Manteiga ou canhões

A defesa da Europa ocidental sem um empenhamento forte dos EUA será muito difícil.

As primeiras edições do Economics – o famoso manual de Paul Samuelson que educou gerações de economistas – ilustravam o problema da escassez e da concomitante necessidade de escolha recorrendo à alternativa do título. Então eram os tempos da guerra fria, mas a escolha é de novo crítica. Ela parece, contudo, ignorada em Portugal. Só o PCP a trouxe à ribalta quando, no último debate quinzenal, perguntou que programas sociais iria o governo sacrificar para atingir a meta de 3% do PIB destinados à defesa. A procura de dividendos era clara, mas a questão é pertinente: mais canhões e menos manteiga?
A defesa da Europa ocidental sem um empenhamento forte dos EUA será muito difícil. A defesa e segurança coletivas no âmbito da NATO são bens públicos pois não é possível (material, política ou moralmente) garanti-las para um membro excluindo outros. Sabendo isto, cada estado desejará que todos os outros invistam o mais possível na segurança coletiva gastando ele o menos possível. Assim, os estados, em particular aqueles que menos sentem uma ameaça direta, têm incentivos a ‘ir à boleia’ dos outros, protelando, mitigando ou mesmo mascarando a escolha entre ‘manteiga e canhões’.
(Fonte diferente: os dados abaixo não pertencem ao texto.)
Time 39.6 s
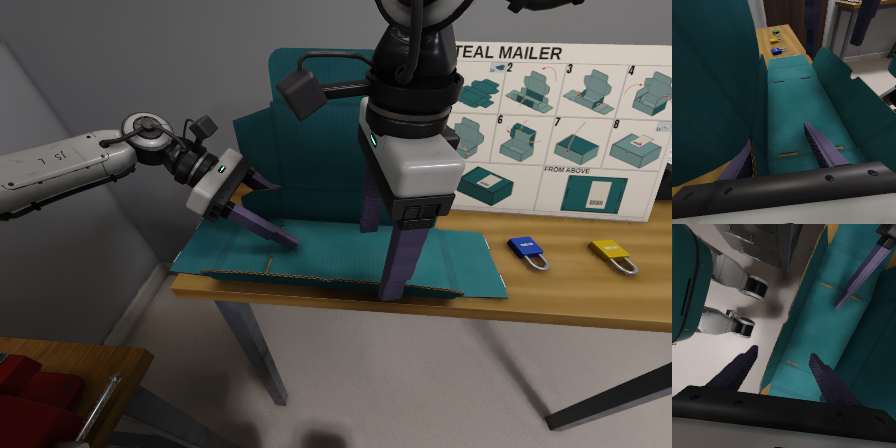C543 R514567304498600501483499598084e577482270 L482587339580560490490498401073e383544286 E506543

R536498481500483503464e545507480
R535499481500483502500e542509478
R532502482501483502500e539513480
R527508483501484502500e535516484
Este problema de coordenação só tem duas soluções. A que existia, e que era os EUA bancarem o essencial da capacidade militar da NATO. Protegidos pelo músculo militar americano os estados europeus puderam desviar recursos para fins sociais e prosseguir políticas externas próprias, quantas vezes desalinhadas com as do protetor. Este foi um modelo que não obrigou a escolhas difíceis entre ‘mais canhões ou mais manteiga’ e, por isso, sobreviveu sem pôr em causa a União. Mas só até quando o protetor permitir. E, ao que tudo indica, deixará de o permitir.
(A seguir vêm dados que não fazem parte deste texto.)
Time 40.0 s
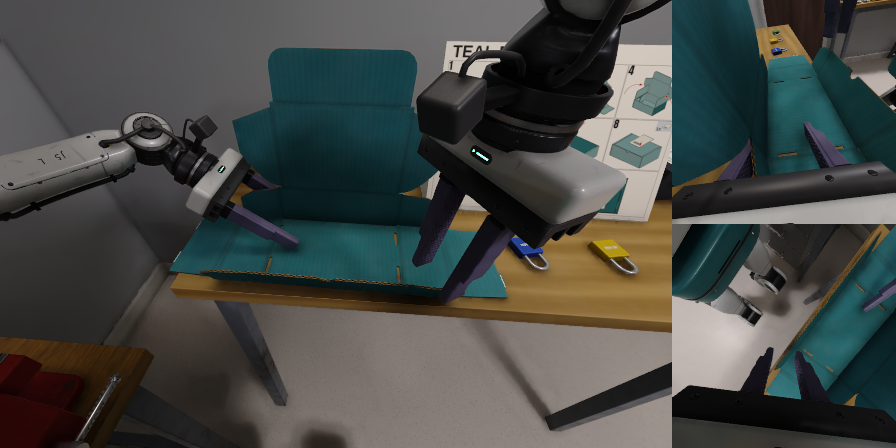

A solução alternativa, é a Europa assumir a sua defesa coletiva dentro da NATO (com os EUA funcionando apenas como um garante nuclear de última instância). À primeira vista, a Europa tem meios para tal. Como um relatório recente do European Council of Foreign Relations (’Defending Europe with less America’) notava, os aliados europeus gastaram em defesa em 2023 quatro vezes mais do que mais que a Rússia; as suas forças militares combinadas são maiores que os da Rússia ou dos EUA; cinco países europeus estão entre os principais dez exportadores globais de armas; e, por último, os aliados europeus gastam agora mais €159 mil milhões por ano do que há 10 anos, (mesmo assim, menos em percentagem do PIB do que gastavam durante a guerra fria). Mas esta abundância é mais aparente que real. De acordo com o mesmo relatório, muitos exércitos europeus tornaram-se “exércitos de bonsai”, que oferecem apenas amostras de capacidades importantes, em vez de forças grandes, robustas e prontas para o combate.
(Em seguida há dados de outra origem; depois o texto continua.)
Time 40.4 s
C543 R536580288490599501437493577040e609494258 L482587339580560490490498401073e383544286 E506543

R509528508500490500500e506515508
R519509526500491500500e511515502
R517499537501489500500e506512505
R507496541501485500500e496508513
Contudo, a dificuldade mais profunda e frequentemente ignorada é que a União Europeia não extinguiu as Nações sobre os quais se construiu, e cujos alinhamentos externos seculares não se esbatem com a mera existência de um Alto Comissário para as Relações Externas. Esses alinhamentos e interesses dão origem a fraturas entre os europeus na questão primeira de qualquer estratégia de defesa e segurança que é a da definição dos inimigos e da política de alianças aliados, como as posições divergentes perante a ameaça russa, o Médio Oriente ou a China revelam claramente.
Conceptualmente a UE encontra-se num momento que tem paralelo ao vivido nos primórdios da República Americana quando se confrontaram a visão confederal mais lassa de Thomas Jefferson com a de um estado federal forte de Alexander Hamilton, a qual acabou por prevalecer. Temo bem que, também na UE, sem uma vitória à la Hamilton não possa existir uma defesa comum credível em alternativa ao protetorado americano.